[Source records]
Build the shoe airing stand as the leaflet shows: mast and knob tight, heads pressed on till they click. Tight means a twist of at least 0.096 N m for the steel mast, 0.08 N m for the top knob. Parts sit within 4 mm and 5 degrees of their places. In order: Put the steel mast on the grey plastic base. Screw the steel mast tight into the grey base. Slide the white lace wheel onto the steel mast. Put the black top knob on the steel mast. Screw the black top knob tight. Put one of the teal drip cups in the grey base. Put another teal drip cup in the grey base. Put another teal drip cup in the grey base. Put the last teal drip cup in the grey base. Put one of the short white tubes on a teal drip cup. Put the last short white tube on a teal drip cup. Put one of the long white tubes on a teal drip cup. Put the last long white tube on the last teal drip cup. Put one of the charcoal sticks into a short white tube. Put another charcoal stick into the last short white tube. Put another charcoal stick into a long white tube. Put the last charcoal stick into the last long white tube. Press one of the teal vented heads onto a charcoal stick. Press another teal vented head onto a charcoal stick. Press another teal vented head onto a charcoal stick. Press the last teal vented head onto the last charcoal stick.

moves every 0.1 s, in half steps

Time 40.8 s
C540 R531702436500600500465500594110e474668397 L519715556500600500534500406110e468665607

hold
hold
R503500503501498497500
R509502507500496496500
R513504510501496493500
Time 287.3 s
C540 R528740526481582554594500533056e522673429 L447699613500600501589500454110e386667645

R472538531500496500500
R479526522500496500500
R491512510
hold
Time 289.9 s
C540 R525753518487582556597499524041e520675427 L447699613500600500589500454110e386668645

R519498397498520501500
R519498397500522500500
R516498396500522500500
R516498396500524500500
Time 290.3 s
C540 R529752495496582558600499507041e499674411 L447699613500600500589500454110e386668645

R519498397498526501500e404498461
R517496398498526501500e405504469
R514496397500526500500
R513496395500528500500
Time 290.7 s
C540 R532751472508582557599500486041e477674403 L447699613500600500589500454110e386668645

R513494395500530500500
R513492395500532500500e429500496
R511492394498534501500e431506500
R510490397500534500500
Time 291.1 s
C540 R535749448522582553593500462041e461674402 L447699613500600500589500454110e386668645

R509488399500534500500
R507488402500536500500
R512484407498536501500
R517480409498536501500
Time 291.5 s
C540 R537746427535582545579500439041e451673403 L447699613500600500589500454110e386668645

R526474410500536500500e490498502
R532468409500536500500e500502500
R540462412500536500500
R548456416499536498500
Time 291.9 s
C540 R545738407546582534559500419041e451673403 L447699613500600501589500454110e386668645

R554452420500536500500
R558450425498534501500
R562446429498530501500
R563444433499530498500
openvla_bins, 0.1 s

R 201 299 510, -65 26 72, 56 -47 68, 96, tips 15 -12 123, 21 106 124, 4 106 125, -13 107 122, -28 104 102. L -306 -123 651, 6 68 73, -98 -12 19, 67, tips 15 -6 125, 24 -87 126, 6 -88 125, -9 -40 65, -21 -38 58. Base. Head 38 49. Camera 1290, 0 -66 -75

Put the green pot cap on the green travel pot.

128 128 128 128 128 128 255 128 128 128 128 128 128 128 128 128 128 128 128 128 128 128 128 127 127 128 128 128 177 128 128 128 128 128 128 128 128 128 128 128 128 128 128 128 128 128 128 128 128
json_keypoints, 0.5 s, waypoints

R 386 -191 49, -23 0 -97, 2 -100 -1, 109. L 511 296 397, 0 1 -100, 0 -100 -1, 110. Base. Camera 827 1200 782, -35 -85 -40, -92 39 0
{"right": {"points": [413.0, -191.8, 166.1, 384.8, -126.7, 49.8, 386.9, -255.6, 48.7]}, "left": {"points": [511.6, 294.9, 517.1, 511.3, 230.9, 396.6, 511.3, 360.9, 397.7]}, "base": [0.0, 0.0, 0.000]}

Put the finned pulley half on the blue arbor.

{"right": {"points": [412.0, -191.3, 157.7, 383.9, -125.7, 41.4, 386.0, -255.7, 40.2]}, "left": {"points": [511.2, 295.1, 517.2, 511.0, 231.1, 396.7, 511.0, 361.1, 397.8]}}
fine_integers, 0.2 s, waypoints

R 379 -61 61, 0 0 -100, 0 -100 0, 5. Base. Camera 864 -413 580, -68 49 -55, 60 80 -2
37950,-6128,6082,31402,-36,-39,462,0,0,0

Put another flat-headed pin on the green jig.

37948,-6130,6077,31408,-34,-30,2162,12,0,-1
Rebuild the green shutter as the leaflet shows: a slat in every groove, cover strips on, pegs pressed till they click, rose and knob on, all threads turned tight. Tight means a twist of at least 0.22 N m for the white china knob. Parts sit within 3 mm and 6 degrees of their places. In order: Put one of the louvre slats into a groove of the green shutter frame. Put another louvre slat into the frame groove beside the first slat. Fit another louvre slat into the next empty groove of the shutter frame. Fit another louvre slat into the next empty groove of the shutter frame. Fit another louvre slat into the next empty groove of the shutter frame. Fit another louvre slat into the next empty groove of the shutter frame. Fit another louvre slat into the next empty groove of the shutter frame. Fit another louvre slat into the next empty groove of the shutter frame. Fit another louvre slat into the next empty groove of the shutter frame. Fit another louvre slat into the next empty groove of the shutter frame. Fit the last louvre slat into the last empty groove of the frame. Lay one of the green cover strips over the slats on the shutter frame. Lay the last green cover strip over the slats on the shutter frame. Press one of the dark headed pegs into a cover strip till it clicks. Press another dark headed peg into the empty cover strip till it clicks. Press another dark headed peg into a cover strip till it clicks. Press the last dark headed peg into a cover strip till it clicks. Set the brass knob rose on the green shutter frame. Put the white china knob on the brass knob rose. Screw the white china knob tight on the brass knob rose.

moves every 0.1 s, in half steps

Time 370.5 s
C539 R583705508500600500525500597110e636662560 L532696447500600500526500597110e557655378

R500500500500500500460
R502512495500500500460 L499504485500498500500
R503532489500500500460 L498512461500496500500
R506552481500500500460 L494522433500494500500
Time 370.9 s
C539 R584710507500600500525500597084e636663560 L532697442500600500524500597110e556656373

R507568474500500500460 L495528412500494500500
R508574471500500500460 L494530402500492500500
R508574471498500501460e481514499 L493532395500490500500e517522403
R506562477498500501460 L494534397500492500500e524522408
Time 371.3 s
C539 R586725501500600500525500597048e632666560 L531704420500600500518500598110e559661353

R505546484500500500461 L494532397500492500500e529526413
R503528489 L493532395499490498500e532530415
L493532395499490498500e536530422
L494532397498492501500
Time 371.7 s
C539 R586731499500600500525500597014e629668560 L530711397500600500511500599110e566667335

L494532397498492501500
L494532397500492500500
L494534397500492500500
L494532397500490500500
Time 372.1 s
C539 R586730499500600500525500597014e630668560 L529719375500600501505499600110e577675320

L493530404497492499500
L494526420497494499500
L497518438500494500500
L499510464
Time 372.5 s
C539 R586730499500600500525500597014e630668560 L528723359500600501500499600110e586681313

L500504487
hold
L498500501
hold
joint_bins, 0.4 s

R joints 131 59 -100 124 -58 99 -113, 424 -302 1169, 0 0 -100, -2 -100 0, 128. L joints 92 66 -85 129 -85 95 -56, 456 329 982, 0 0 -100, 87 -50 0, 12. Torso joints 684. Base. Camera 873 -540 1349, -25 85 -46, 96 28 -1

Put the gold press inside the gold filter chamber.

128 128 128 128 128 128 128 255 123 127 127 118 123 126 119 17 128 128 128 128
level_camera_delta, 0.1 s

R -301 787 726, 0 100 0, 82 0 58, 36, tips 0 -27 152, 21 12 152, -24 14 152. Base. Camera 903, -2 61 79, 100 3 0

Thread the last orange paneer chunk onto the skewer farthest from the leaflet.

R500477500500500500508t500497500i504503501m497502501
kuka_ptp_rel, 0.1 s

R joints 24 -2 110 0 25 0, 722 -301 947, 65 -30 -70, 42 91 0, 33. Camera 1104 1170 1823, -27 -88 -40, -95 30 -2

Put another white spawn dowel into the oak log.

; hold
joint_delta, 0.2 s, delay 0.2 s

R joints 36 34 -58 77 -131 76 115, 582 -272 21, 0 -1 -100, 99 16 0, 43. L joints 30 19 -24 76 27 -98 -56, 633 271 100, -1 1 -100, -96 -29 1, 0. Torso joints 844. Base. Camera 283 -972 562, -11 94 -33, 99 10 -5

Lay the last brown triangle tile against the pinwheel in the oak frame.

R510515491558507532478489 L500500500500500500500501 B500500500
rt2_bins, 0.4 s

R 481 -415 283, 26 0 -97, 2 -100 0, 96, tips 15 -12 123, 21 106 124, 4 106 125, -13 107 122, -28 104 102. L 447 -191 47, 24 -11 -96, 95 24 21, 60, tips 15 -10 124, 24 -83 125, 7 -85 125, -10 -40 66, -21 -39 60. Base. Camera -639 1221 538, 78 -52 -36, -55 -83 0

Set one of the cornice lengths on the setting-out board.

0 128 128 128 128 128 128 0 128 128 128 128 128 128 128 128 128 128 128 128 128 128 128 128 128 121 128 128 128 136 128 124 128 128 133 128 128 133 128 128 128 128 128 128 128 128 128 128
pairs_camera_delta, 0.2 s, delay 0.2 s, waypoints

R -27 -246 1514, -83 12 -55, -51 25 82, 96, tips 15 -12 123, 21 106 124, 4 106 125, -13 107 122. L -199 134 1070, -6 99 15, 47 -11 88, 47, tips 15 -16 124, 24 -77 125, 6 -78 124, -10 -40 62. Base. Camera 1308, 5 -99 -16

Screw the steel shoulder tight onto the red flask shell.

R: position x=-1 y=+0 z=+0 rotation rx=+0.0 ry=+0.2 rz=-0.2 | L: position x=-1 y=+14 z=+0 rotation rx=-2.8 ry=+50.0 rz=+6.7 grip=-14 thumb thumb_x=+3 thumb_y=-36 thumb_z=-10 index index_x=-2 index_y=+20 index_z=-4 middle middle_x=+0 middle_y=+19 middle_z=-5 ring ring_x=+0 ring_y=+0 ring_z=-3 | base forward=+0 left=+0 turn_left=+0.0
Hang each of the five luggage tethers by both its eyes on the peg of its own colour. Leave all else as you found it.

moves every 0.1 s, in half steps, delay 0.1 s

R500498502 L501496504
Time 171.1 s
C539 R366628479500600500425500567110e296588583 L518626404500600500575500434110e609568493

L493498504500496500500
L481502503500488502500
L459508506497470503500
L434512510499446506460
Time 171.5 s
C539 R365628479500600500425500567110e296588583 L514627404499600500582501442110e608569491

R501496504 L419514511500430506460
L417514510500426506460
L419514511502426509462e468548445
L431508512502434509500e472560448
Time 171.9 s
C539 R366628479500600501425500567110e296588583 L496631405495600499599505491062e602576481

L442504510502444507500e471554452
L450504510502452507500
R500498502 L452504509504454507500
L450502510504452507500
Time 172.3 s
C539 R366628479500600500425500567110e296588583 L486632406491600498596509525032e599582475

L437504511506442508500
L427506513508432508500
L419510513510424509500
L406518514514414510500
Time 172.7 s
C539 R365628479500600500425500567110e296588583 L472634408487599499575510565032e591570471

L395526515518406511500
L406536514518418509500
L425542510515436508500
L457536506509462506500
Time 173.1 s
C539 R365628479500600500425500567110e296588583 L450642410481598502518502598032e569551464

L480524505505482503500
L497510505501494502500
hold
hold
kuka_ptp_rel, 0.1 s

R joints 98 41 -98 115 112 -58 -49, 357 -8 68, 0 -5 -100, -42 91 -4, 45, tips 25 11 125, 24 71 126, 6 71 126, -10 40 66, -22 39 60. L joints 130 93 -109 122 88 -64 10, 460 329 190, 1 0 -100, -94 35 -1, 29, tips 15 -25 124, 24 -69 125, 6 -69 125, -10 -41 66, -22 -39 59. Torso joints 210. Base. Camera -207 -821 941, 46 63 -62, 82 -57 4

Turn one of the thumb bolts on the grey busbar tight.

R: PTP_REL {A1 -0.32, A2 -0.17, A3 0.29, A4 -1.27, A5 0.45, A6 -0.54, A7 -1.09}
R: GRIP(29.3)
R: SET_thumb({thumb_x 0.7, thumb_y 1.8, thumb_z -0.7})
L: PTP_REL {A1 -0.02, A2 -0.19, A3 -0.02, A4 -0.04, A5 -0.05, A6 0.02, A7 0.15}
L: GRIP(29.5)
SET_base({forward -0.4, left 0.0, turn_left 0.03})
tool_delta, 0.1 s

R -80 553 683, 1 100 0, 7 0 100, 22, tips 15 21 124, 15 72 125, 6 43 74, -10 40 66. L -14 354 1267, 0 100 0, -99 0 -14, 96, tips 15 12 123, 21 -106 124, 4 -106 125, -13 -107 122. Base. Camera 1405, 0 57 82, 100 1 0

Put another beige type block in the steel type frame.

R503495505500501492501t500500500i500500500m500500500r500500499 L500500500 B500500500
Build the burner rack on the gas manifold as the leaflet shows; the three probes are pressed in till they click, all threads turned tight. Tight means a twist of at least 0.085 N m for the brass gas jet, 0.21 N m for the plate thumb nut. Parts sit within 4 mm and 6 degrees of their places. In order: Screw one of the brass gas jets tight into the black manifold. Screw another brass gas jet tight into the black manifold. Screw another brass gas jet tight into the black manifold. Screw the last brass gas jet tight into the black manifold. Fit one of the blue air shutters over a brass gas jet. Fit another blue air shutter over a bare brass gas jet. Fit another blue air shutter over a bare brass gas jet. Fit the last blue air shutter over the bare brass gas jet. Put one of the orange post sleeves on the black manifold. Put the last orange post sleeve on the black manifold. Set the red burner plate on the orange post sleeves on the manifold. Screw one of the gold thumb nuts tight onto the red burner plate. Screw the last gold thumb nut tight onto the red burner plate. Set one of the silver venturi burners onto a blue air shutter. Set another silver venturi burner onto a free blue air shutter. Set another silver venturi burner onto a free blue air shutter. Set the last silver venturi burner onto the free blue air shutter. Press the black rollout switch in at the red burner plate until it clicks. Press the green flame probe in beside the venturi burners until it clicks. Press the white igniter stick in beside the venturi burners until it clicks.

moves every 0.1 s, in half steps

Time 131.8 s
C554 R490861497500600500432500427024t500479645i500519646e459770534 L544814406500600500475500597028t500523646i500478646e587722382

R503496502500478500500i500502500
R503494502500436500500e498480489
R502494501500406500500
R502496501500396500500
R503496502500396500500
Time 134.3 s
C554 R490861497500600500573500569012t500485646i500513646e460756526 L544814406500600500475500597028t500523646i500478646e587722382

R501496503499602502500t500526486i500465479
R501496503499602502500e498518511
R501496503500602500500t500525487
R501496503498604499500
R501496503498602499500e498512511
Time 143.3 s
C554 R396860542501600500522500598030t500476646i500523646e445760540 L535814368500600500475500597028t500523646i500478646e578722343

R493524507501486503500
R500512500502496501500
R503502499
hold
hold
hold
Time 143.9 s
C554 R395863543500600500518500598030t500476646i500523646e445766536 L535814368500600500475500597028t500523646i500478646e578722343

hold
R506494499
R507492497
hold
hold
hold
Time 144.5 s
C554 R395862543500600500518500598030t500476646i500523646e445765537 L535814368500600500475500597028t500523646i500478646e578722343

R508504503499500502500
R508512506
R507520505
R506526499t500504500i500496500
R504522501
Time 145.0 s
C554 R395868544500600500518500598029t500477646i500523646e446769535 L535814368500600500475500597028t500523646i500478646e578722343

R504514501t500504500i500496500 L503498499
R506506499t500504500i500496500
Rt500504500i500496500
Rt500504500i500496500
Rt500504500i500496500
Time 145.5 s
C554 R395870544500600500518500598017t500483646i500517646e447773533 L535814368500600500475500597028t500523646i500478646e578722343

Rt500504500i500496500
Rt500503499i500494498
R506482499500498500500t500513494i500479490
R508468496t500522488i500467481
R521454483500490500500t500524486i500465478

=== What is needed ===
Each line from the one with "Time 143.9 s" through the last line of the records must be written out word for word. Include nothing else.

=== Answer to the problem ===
Time 143.9 s
C554 R395863543500600500518500598030t500476646i500523646e445766536 L535814368500600500475500597028t500523646i500478646e578722343

hold
R506494499
R507492497
hold
hold
hold
Time 144.5 s
C554 R395862543500600500518500598030t500476646i500523646e445765537 L535814368500600500475500597028t500523646i500478646e578722343

R508504503499500502500
R508512506
R507520505
R506526499t500504500i500496500
R504522501
Time 145.0 s
C554 R395868544500600500518500598029t500477646i500523646e446769535 L535814368500600500475500597028t500523646i500478646e578722343

R504514501t500504500i500496500 L503498499
R506506499t500504500i500496500
Rt500504500i500496500
Rt500504500i500496500
Rt500504500i500496500
Time 145.5 s
C554 R395870544500600500518500598017t500483646i500517646e447773533 L535814368500600500475500597028t500523646i500478646e578722343

Rt500504500i500496500
Rt500503499i500494498
R506482499500498500500t500513494i500479490
R508468496t500522488i500467481
R521454483500490500500t500524486i500465478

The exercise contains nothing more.